学校の「総合的な学習の時間」で、小論文の初歩みたいなのをしている。今回のテーマは「NEET(Not
in Employment, Education or Training、働いても教育を受けてもいない人)について」だった。「NEETと呼ばれる人たちの存在を肯定するか、否定するか、理由を挙げて述べよ」のような問だった。学校が出している「国際交流新聞」で、生徒が時事問題に対してどのような考えをもっているかを紹介しているので、私は各クラスから「よく書けている」という作品を読むことができるのだが、少なくともその「よく書けている」作文を書いている生徒は、様々なことをよく考えている。もちろん、中にはラディカルすぎたりするのもあるが、高校生の頃の自分と比べても、しっかり考えていると思う。「近頃の高校生は‥‥」とかよく言われるが、確かに「おいおい」という面はあるにしろ、まだまだ大丈夫だと思っている。
で、彼・彼女らのNEETに対する意見だが、ほとんどが否定派である。「他者からの援助で生きているだけで、自分で何もしようとしないのはよくない」「働かざる者食うべからず」という意見だ。彼・彼女らは、現在の就職難を知らないわけではないから(資料として与えてある)、就職していないのが悪いとは考えていない。「10代のNEETの友達がいるが、何もしないのが『楽』と言っていた。それは将来を考えれば本人のためにならない」と、「積極的NEET」を批判しているのだ。就職口がないなら、資格を取る等の努力をすべきだ、と言っているのがほとんど(中には「とにかく政府の施策が悪いのだ」というのもあったが)だった。
一方の肯定派だが、全面肯定が1名いた。彼女の論は、「NEETは夢をもっていて、それを実現するために就職も進学もせず自力で頑張っているのだ」だった。彼女は「夢をもち続けることの方が、お金を稼ぐことより大切だ」と言う。確かにそういう面もあるかもしれない。そして彼女の言うように、夢を叶えて活躍している人もいるだろう。しかし現実の把握が不十分なのは否めない。「夢」は努力すれば叶えられるものもあれば、どれだけ頑張っても「才能がない」ために無理なものもあるのだ。全員が100mを10秒で走れないように。そして夢を叶えようと必死になっている人には、30を過ぎても自分の実力に気づかずに就職しないままの人も多いのだ。

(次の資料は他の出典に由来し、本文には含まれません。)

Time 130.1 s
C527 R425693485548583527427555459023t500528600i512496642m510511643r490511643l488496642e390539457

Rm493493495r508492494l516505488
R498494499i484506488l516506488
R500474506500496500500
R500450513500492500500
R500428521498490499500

ただ、彼女の論を全面否定しては、私の仕事はできないのだ。進路について考えさせるときに、「ミュージシャンになる」とか「俳優になる」とか、そういう自分たちの夢を叶えるために専門学校への進学を希望する生徒は少なくない。親としては安定した生活を送ってほしいから、資格の取れる学校へ行かせたい。子どもは自分の人生だから挑戦したいと言う。どちらも正しい。そしてどちらが正しいかは、数年経たないと分からないのだ。まあ、やるだけやってみてもいいんじゃないかとは、個人的に思う。遅くとも25くらいまでには見切りをつけてほしいが。
ちょっと脱線してしまった。しかし今回の小論文は、NEETの存在が好ましくないことは分かっているのだから、「NEETを減らすにはどのような対策を立てたらよいか」の方がよかったのかもしれない‥‥。
最近思うこと 16/Jan/2005
セブンイレブンに行って思うのだが、最近サンドイッチとホットドリンクを買うと、別の袋に入れようとするのは何故だろう?冷たいものが温まらないようにするという気配りのつもりかもしれないが、小さなもの二つを二つの袋に入れるのは、「環境に優しい」と矛盾していないか?あ、そもそもセブンイレブンなどの24時間営業の店そのものが環境に優しくないか。

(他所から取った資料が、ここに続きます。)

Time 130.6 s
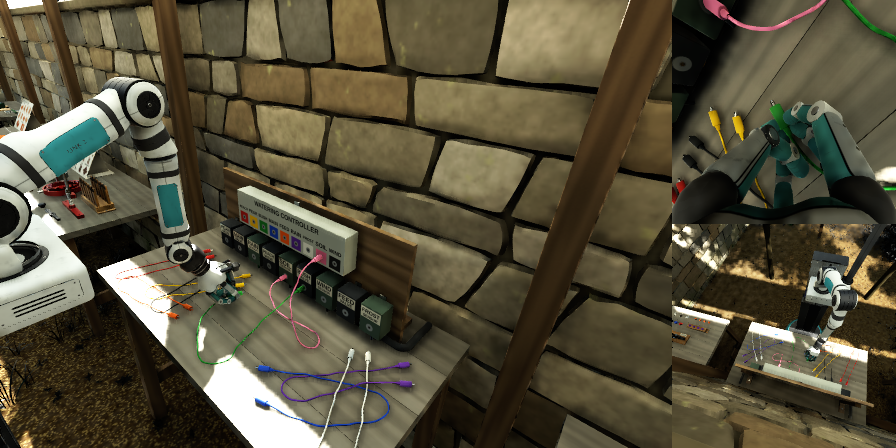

僕らの生活はどんどん自然から離れていき、日が暮れてからもたくさんの人が働いている。昔もきっと道路工事やマスコミ、警備関係の人などは夜間働いていたけど、「コンビニ」なんてなくたって生活できた。コンビニはその人たちに温かいものを、役立つものを提供しているのだが、それを昔は我慢していたわけだ。13年前オーストラリアに行ったとき、コンビニがなくて最初「え?」と思ったけど、なくても全然困らなかったから、多分本当はないならないでやっていけるんだと思う。ただ、現在の雇用情勢や産業のことを考えると、コンビニがなくなったら日本社会はもう成立しなくなっているのだろう。みんなが農業していた頃は、必要なかったはずなのに。農業やってた頃は、きっと自然にも優しい生活ができていただろうに。貧しいけど。

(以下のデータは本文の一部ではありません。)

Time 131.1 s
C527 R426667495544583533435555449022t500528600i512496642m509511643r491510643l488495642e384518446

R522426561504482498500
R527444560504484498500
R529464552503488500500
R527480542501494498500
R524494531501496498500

僕らは豊かさの代償として自然に優しくない生活を送っている。知人に自然に優しくあろうとするあまり豊かさを否定して、エアコンやストーブを同僚にできるだけ使わせないように頑張っている人がいるが、気持ち分からないでもない。そう言っている自分は、暖房の効いた部屋で見もしないテレビをつけたまま、誰が読むとも分からないこの文章を打っているのだが。